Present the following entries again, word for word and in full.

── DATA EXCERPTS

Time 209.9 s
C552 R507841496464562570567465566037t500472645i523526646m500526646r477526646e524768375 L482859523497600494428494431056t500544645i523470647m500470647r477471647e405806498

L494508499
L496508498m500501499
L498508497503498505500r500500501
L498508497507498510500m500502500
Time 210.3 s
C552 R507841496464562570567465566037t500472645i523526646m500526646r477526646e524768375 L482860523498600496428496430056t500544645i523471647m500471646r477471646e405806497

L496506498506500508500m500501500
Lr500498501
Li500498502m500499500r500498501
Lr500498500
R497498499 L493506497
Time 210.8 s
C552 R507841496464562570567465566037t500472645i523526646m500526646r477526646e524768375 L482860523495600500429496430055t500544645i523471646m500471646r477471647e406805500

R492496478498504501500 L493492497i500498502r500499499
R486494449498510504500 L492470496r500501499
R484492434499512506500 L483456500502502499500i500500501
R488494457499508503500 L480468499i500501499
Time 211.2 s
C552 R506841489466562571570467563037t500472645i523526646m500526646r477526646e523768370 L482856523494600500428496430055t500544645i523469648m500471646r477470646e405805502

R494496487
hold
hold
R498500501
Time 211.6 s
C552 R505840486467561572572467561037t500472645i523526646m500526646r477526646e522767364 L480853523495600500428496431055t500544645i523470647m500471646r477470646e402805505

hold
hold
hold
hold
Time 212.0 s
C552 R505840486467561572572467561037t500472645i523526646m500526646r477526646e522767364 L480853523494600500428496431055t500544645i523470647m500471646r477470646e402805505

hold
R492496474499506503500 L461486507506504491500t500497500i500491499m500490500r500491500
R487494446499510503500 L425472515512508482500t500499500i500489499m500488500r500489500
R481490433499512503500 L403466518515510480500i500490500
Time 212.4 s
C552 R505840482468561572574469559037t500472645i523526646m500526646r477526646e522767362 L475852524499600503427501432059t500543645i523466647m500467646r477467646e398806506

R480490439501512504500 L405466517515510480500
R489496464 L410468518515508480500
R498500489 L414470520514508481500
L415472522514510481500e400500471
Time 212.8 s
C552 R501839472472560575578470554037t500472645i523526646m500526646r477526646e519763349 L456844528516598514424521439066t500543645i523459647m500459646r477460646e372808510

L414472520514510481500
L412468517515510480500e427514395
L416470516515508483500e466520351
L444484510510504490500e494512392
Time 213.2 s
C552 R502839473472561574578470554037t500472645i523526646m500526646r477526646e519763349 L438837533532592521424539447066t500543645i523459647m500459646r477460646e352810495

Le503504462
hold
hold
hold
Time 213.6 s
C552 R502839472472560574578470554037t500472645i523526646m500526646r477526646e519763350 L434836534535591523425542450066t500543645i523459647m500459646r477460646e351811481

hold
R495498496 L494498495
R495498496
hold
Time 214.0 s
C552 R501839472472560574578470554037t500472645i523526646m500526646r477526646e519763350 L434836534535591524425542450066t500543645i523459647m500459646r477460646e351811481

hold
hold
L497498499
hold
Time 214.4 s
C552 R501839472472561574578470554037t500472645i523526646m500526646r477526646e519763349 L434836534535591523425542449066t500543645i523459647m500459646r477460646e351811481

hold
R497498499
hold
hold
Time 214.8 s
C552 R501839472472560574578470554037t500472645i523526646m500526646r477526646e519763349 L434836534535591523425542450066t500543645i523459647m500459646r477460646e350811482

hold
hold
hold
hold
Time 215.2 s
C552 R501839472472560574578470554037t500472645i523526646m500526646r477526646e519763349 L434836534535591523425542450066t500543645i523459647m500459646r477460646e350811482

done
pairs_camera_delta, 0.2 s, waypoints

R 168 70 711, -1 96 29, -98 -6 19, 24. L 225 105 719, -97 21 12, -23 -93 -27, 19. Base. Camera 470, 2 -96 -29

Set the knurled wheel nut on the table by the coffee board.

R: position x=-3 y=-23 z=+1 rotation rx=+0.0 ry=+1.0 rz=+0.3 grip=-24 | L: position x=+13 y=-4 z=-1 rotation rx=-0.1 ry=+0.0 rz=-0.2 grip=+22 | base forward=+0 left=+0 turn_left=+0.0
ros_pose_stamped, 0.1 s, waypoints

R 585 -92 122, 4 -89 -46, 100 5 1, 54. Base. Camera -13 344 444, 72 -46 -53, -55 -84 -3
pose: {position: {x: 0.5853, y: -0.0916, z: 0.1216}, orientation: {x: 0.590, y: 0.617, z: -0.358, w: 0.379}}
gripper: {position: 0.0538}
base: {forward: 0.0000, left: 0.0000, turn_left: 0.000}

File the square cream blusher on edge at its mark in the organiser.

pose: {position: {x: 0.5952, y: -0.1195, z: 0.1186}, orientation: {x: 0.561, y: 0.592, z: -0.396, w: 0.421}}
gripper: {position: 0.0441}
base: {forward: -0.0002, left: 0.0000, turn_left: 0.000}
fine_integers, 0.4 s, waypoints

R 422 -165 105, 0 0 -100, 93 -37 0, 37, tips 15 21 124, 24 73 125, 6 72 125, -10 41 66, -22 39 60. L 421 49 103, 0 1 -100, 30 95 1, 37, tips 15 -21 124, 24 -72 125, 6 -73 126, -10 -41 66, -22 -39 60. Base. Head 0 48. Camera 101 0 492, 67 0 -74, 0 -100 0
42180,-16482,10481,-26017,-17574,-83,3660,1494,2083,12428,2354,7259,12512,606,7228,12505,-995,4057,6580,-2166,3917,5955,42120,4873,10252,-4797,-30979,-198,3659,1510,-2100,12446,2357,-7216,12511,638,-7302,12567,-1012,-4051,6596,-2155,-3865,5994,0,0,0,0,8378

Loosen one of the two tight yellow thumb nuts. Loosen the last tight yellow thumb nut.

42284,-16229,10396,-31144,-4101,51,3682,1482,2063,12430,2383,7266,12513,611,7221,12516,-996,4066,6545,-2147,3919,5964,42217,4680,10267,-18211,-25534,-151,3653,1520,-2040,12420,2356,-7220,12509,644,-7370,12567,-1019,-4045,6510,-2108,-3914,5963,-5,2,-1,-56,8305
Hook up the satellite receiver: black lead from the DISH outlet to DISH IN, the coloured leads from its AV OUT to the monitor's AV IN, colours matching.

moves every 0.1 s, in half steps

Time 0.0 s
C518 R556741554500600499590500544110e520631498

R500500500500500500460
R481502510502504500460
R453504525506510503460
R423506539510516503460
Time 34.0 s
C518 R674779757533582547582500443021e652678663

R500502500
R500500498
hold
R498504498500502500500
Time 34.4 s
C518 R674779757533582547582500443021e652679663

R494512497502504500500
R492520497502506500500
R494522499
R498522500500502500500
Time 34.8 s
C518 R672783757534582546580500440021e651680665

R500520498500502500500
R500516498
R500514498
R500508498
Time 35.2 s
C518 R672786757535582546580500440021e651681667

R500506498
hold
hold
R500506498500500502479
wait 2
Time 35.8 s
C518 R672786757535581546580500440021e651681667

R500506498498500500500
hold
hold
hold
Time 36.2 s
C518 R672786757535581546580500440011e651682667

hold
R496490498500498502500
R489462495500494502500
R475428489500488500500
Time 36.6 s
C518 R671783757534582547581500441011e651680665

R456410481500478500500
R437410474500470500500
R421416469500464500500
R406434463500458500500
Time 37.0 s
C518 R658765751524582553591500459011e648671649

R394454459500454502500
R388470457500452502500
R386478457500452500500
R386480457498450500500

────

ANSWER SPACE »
Time 209.9 s
C552 R507841496464562570567465566037t500472645i523526646m500526646r477526646e524768375 L482859523497600494428494431056t500544645i523470647m500470647r477471647e405806498

L494508499
L496508498m500501499
L498508497503498505500r500500501
L498508497507498510500m500502500
Time 210.3 s
C552 R507841496464562570567465566037t500472645i523526646m500526646r477526646e524768375 L482860523498600496428496430056t500544645i523471647m500471646r477471646e405806497

L496506498506500508500m500501500
Lr500498501
Li500498502m500499500r500498501
Lr500498500
R497498499 L493506497
Time 210.8 s
C552 R507841496464562570567465566037t500472645i523526646m500526646r477526646e524768375 L482860523495600500429496430055t500544645i523471646m500471646r477471647e406805500

R492496478498504501500 L493492497i500498502r500499499
R486494449498510504500 L492470496r500501499
R484492434499512506500 L483456500502502499500i500500501
R488494457499508503500 L480468499i500501499
Time 211.2 s
C552 R506841489466562571570467563037t500472645i523526646m500526646r477526646e523768370 L482856523494600500428496430055t500544645i523469648m500471646r477470646e405805502

R494496487
hold
hold
R498500501
Time 211.6 s
C552 R505840486467561572572467561037t500472645i523526646m500526646r477526646e522767364 L480853523495600500428496431055t500544645i523470647m500471646r477470646e402805505

hold
hold
hold
hold
Time 212.0 s
C552 R505840486467561572572467561037t500472645i523526646m500526646r477526646e522767364 L480853523494600500428496431055t500544645i523470647m500471646r477470646e402805505

hold
R492496474499506503500 L461486507506504491500t500497500i500491499m500490500r500491500
R487494446499510503500 L425472515512508482500t500499500i500489499m500488500r500489500
R481490433499512503500 L403466518515510480500i500490500
Time 212.4 s
C552 R505840482468561572574469559037t500472645i523526646m500526646r477526646e522767362 L475852524499600503427501432059t500543645i523466647m500467646r477467646e398806506

R480490439501512504500 L405466517515510480500
R489496464 L410468518515508480500
R498500489 L414470520514508481500
L415472522514510481500e400500471
Time 212.8 s
C552 R501839472472560575578470554037t500472645i523526646m500526646r477526646e519763349 L456844528516598514424521439066t500543645i523459647m500459646r477460646e372808510

L414472520514510481500
L412468517515510480500e427514395
L416470516515508483500e466520351
L444484510510504490500e494512392
Time 213.2 s
C552 R502839473472561574578470554037t500472645i523526646m500526646r477526646e519763349 L438837533532592521424539447066t500543645i523459647m500459646r477460646e352810495

Le503504462
hold
hold
hold
Time 213.6 s
C552 R502839472472560574578470554037t500472645i523526646m500526646r477526646e519763350 L434836534535591523425542450066t500543645i523459647m500459646r477460646e351811481

hold
R495498496 L494498495
R495498496
hold
Time 214.0 s
C552 R501839472472560574578470554037t500472645i523526646m500526646r477526646e519763350 L434836534535591524425542450066t500543645i523459647m500459646r477460646e351811481

hold
hold
L497498499
hold
Time 214.4 s
C552 R501839472472561574578470554037t500472645i523526646m500526646r477526646e519763349 L434836534535591523425542449066t500543645i523459647m500459646r477460646e351811481

hold
R497498499
hold
hold
Time 214.8 s
C552 R501839472472560574578470554037t500472645i523526646m500526646r477526646e519763349 L434836534535591523425542450066t500543645i523459647m500459646r477460646e350811482

hold
hold
hold
hold
Time 215.2 s
C552 R501839472472560574578470554037t500472645i523526646m500526646r477526646e519763349 L434836534535591523425542450066t500543645i523459647m500459646r477460646e350811482

done
pairs_camera_delta, 0.2 s, waypoints

R 168 70 711, -1 96 29, -98 -6 19, 24. L 225 105 719, -97 21 12, -23 -93 -27, 19. Base. Camera 470, 2 -96 -29

Set the knurled wheel nut on the table by the coffee board.

R: position x=-3 y=-23 z=+1 rotation rx=+0.0 ry=+1.0 rz=+0.3 grip=-24 | L: position x=+13 y=-4 z=-1 rotation rx=-0.1 ry=+0.0 rz=-0.2 grip=+22 | base forward=+0 left=+0 turn_left=+0.0
ros_pose_stamped, 0.1 s, waypoints

R 585 -92 122, 4 -89 -46, 100 5 1, 54. Base. Camera -13 344 444, 72 -46 -53, -55 -84 -3
pose: {position: {x: 0.5853, y: -0.0916, z: 0.1216}, orientation: {x: 0.590, y: 0.617, z: -0.358, w: 0.379}}
gripper: {position: 0.0538}
base: {forward: 0.0000, left: 0.0000, turn_left: 0.000}

File the square cream blusher on edge at its mark in the organiser.

pose: {position: {x: 0.5952, y: -0.1195, z: 0.1186}, orientation: {x: 0.561, y: 0.592, z: -0.396, w: 0.421}}
gripper: {position: 0.0441}
base: {forward: -0.0002, left: 0.0000, turn_left: 0.000}
fine_integers, 0.4 s, waypoints

R 422 -165 105, 0 0 -100, 93 -37 0, 37, tips 15 21 124, 24 73 125, 6 72 125, -10 41 66, -22 39 60. L 421 49 103, 0 1 -100, 30 95 1, 37, tips 15 -21 124, 24 -72 125, 6 -73 126, -10 -41 66, -22 -39 60. Base. Head 0 48. Camera 101 0 492, 67 0 -74, 0 -100 0
42180,-16482,10481,-26017,-17574,-83,3660,1494,2083,12428,2354,7259,12512,606,7228,12505,-995,4057,6580,-2166,3917,5955,42120,4873,10252,-4797,-30979,-198,3659,1510,-2100,12446,2357,-7216,12511,638,-7302,12567,-1012,-4051,6596,-2155,-3865,5994,0,0,0,0,8378

Loosen one of the two tight yellow thumb nuts. Loosen the last tight yellow thumb nut.

42284,-16229,10396,-31144,-4101,51,3682,1482,2063,12430,2383,7266,12513,611,7221,12516,-996,4066,6545,-2147,3919,5964,42217,4680,10267,-18211,-25534,-151,3653,1520,-2040,12420,2356,-7220,12509,644,-7370,12567,-1019,-4045,6510,-2108,-3914,5963,-5,2,-1,-56,8305
Hook up the satellite receiver: black lead from the DISH outlet to DISH IN, the coloured leads from its AV OUT to the monitor's AV IN, colours matching.

moves every 0.1 s, in half steps

Time 0.0 s
C518 R556741554500600499590500544110e520631498

R500500500500500500460
R481502510502504500460
R453504525506510503460
R423506539510516503460
Time 34.0 s
C518 R674779757533582547582500443021e652678663

R500502500
R500500498
hold
R498504498500502500500
Time 34.4 s
C518 R674779757533582547582500443021e652679663

R494512497502504500500
R492520497502506500500
R494522499
R498522500500502500500
Time 34.8 s
C518 R672783757534582546580500440021e651680665

R500520498500502500500
R500516498
R500514498
R500508498
Time 35.2 s
C518 R672786757535582546580500440021e651681667

R500506498
hold
hold
R500506498500500502479
wait 2
Time 35.8 s
C518 R672786757535581546580500440021e651681667

R500506498498500500500
hold
hold
hold
Time 36.2 s
C518 R672786757535581546580500440011e651682667

hold
R496490498500498502500
R489462495500494502500
R475428489500488500500
Time 36.6 s
C518 R671783757534582547581500441011e651680665

R456410481500478500500
R437410474500470500500
R421416469500464500500
R406434463500458500500
Time 37.0 s
C518 R658765751524582553591500459011e648671649

R394454459500454502500
R388470457500452502500
R386478457500452500500
R386480457498450500500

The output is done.